Die Busfahrer*innen sind zurzeit im Arbeitskampf, für mehr Gerechtigkeit auf ihren Lohnzetteln. ver.di ist im Arbeitskampf für mehr Gerechtigkeit im öffentlichen Dienst. Da geht es nicht nur um eine ehrliche und leistungsgerechte, akzeptable Bezahlung, da geht es auch darum deutlich zu machen, dass Busfahrer*innen und ihre Tätigkeit überall gleich viel wert sind.

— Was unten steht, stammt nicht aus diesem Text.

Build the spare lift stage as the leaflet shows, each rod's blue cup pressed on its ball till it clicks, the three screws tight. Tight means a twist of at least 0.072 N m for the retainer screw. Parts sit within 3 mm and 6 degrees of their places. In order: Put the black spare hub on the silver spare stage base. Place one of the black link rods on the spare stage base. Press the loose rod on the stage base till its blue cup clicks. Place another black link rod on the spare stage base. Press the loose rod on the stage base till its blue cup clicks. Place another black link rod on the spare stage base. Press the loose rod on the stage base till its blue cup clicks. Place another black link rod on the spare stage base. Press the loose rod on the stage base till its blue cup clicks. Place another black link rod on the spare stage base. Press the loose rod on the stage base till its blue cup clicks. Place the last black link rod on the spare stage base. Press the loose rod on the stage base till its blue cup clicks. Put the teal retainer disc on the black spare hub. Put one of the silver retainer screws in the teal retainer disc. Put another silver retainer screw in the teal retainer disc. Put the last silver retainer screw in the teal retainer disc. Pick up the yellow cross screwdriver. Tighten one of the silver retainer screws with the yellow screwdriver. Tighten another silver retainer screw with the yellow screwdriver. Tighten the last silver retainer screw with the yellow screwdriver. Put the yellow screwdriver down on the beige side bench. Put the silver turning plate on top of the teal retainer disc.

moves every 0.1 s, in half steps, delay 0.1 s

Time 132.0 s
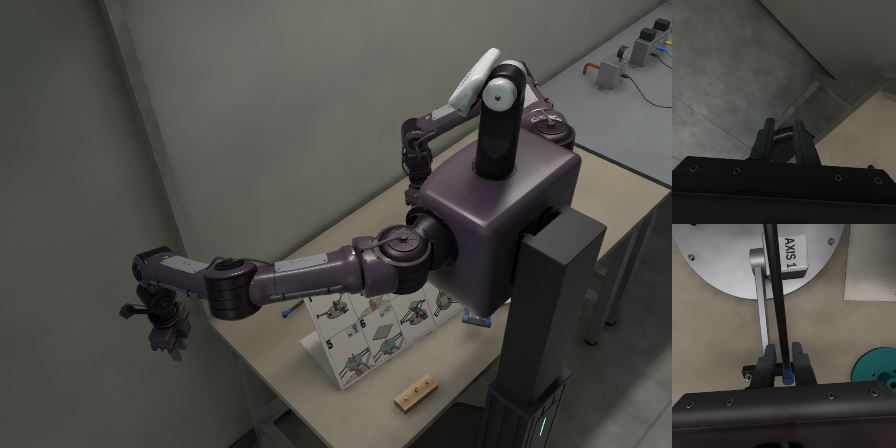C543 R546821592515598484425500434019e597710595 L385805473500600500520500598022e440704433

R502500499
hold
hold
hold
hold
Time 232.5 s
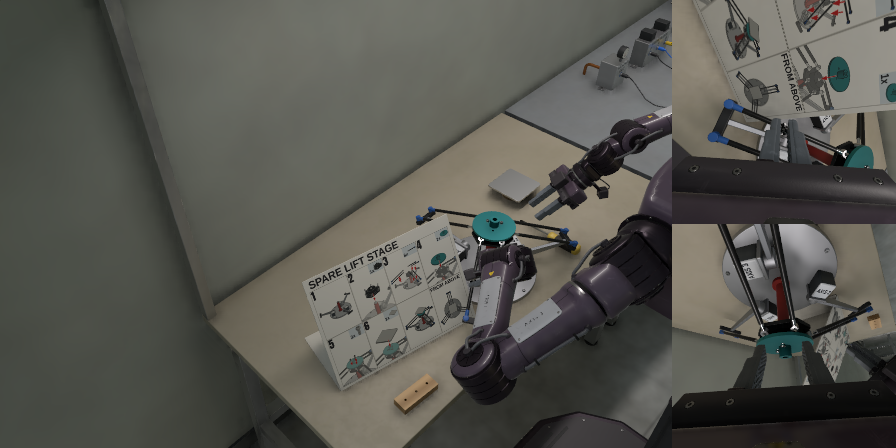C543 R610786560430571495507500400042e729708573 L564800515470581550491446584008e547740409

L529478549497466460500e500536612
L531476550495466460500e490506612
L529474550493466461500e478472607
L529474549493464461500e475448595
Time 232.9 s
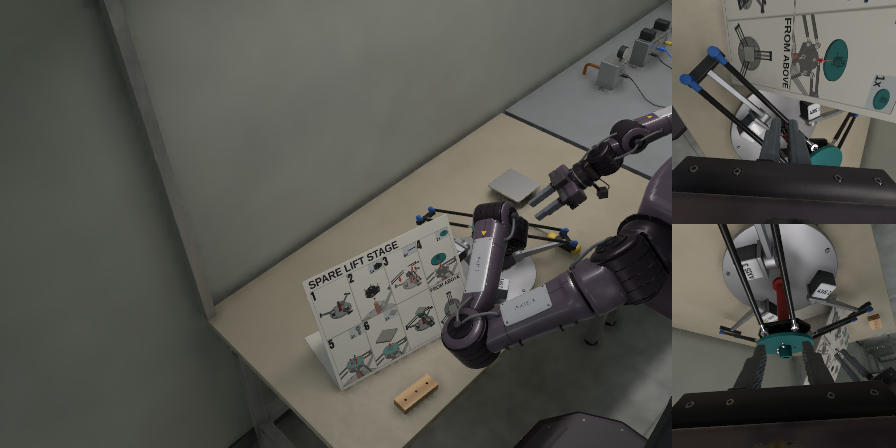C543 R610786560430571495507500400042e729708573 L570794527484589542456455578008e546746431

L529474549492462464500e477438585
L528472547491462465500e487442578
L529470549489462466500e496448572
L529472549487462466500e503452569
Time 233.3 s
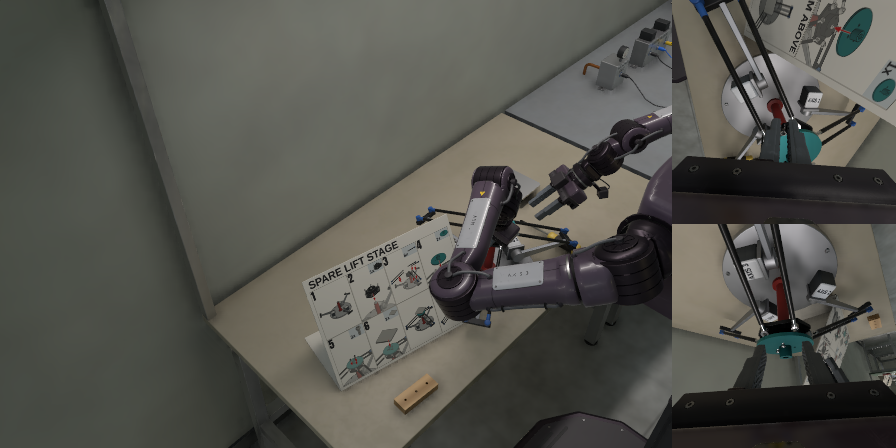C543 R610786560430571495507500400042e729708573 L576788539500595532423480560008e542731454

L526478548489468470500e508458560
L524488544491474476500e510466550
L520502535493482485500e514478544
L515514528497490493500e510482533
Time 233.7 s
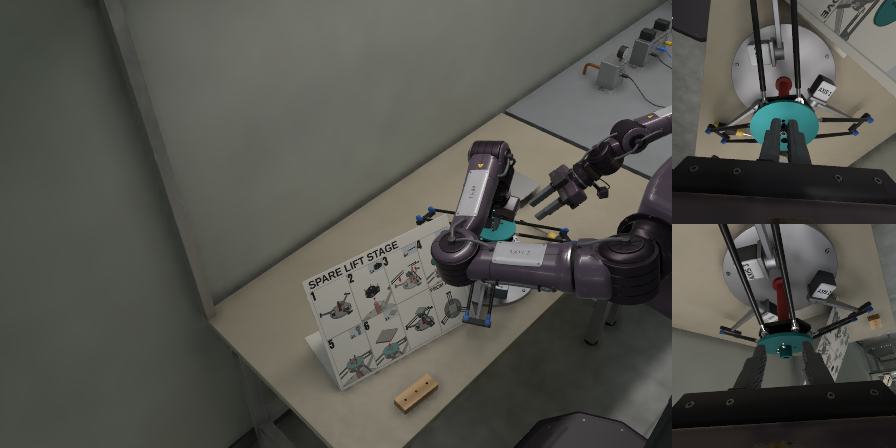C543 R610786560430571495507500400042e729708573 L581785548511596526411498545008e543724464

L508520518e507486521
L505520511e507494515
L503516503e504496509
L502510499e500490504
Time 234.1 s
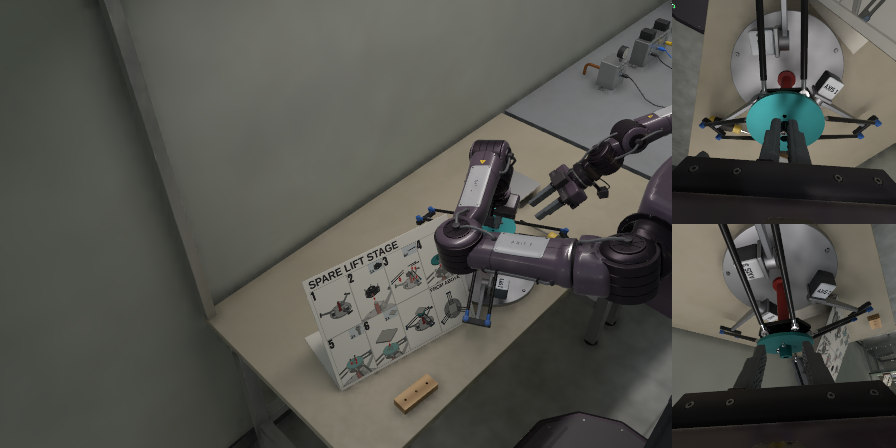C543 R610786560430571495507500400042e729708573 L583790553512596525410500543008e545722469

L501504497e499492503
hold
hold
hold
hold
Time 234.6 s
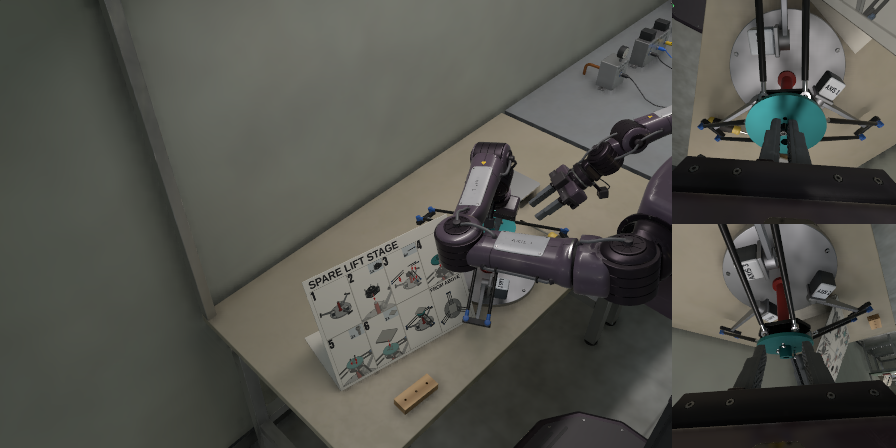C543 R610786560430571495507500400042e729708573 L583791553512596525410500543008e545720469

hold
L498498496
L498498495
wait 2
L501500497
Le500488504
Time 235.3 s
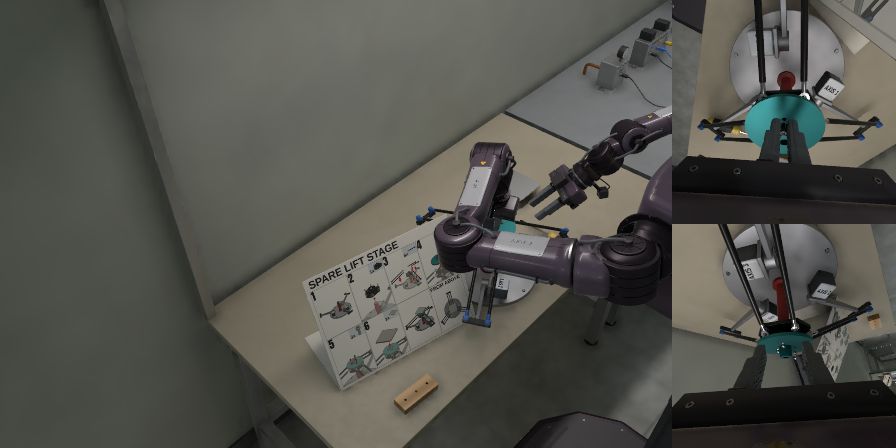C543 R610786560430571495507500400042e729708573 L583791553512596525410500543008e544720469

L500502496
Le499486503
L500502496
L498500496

Schluss mit Lohn- und Sozialdumping bspw. durch regionale Tarifverträge. Ein einheitlicher und allgemeinverbindlicher Tarifvertrag für ganz Deutschland ist überfällig. Dieser gilt dann für jeden Busfahrer*innen und schiebt den Lohndumpern mit ihren Billigeinsätzen einen Riegel vor. Der Verein mobifair unterstützt die Kolleg*innen aus der Busbranche und ruft zur Solidarität mit den Kolleg*innen von ver.di auf. So wie es in Bayern 56 Prozent der Bevölkerung tun. Der Arbeitskampf findet auch „im Volk“ Zuspruch. Das Verständnis für diesen berechtigten Kampf wächst. Liebe „Ausbeuter“ – Unternehmen auf der Straße, denkt darüber nach, wer seine Busfahrer*innen nicht anständig und leistungsgerecht bezahlt, den mag i.d.R. auch der Kunde nicht. Zeigt endlich Rückgrat, steht hinter den Forderungen von ver.di und zeigt, dass ihr hinter euren Beschäftigten steht. Alles was ihr diesbezüglich u.a. über eure Verbände verkünden lasst, nimmt euch schon lange keiner mehr ab. Wer für gute Arbeit schlecht bezahlt, der muss sich schämen. Und an alle Aufgabenträger gerichtet: Wer das noch mit Billigvergaben nach vorne treibt, der unterstützt die Ausbeutung und muss sich noch weitaus mehr schämen. Busfahrer*innen sind nicht nur mehr wert, sie sind sogar viel mehr wert! Traut euch endlich, es wird sich lohnen – auch für die jeweiligen Unternehmen.